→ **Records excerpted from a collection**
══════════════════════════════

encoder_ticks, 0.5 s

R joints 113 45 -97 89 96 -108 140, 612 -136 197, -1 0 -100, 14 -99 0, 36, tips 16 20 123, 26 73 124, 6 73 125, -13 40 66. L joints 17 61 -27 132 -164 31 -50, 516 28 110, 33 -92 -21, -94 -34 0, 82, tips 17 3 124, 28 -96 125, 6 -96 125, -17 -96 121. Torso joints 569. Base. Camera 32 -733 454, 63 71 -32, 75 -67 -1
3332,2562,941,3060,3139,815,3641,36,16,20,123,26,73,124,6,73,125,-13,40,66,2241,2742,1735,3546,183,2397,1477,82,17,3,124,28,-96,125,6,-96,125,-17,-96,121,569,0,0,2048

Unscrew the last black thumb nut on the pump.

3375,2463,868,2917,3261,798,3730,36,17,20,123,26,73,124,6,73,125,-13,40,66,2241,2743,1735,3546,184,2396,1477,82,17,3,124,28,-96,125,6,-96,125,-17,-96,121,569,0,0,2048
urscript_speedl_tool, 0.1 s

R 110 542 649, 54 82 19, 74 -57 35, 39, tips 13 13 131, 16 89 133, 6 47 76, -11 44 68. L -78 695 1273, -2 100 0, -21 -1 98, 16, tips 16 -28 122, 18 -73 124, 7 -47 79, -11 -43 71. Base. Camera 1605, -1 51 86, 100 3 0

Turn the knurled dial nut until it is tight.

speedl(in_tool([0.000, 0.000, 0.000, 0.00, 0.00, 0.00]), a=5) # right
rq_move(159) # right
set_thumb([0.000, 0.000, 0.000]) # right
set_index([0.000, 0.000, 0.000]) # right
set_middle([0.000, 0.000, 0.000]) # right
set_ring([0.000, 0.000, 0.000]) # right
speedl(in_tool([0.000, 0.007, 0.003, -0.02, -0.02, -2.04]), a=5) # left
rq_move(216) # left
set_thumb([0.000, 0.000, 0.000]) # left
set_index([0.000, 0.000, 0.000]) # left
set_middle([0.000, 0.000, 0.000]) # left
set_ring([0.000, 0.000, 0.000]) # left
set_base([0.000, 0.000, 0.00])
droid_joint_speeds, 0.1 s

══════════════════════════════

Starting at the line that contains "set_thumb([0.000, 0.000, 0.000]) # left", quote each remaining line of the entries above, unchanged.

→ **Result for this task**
set_thumb([0.000, 0.000, 0.000]) # left
set_index([0.000, 0.000, 0.000]) # left
set_middle([0.000, 0.000, 0.000]) # left
set_ring([0.000, 0.000, 0.000]) # left
set_base([0.000, 0.000, 0.00])
droid_joint_speeds, 0.1 s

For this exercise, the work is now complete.